Date of Degree

1990

Document Type

Dissertation

Degree Name

Ph.D.

Program

Theatre

Advisor

Walter Meserve

Committee Members

Harry Carlson

Stanley Kauffmann

Subject Categories

Theatre and Performance Studies

Abstract

From 1968 to 1972, years which many historians have determined as encompassing the most focussed characteristics of the Sixties as a whole, the United States underwent enormous political upheaval which affected every one of its major institutions, including the theater. The political turmoil of the period was reflected in the theater, both mainstream and alternative. Literally hundreds of political theater pieces were produced and acted in the streets, shopping malls, church basements and stages of the United States. Yet little scholarly attention has been paid to the phenomenon. What little work is available concentrates on aesthetics; content is largely ignored. When content is addressed, the crucial context of the post-World War II era is ignored. This study aims to redress that deficiency.

This thesis recognizes three major cultural expressions of the political impulse in theater of the period: black protest, New Left and mainstream. By first providing a careful content analysis of the canons of each respective theater, the study then provides a cross-comparison analysis to determine points of divergence and convergence.

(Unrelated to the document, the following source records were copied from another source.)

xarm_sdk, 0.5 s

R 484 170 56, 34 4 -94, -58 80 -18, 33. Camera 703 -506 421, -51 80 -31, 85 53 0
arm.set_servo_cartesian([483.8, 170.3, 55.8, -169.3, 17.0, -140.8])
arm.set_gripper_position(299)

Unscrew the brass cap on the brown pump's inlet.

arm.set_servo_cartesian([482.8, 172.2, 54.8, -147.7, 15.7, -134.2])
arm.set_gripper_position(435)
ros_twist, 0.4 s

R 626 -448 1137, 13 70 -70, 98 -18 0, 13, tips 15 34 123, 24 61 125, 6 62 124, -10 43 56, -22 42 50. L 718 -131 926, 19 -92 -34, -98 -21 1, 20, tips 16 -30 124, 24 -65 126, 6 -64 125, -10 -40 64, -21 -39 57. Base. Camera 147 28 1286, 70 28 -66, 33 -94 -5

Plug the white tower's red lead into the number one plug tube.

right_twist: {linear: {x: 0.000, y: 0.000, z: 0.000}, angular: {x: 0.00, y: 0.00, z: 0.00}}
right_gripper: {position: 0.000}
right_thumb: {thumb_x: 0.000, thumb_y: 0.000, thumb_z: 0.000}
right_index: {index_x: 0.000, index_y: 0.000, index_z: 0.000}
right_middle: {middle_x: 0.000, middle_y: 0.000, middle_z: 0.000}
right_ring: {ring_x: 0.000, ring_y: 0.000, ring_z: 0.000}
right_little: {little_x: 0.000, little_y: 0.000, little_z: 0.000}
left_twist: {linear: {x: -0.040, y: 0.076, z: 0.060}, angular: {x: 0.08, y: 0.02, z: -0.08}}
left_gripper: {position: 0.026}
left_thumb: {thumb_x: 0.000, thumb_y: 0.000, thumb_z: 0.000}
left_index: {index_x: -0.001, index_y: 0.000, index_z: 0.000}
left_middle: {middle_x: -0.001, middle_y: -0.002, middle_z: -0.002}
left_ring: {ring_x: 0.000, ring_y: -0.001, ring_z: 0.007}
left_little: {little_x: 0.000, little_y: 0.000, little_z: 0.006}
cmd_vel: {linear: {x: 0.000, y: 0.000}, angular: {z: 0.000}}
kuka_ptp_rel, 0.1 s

Perhaps the most important contribution of this work is its insistence on evaluating the works within the peculiar social and political context that obtained post-World War II. The current academic studies of Sixties political theater assume the continuation of an uninterrupted European cultural tradition. Yet it can be said that the experience of fascism–albeit gleaned second-hand by this generation through the media–shattered all a priori concepts of the nature of man and society. Examination of the documents of this theater reveals that the war was the major source for its ideology and iconology.

Comments

Digital reproduction from the UMI microform.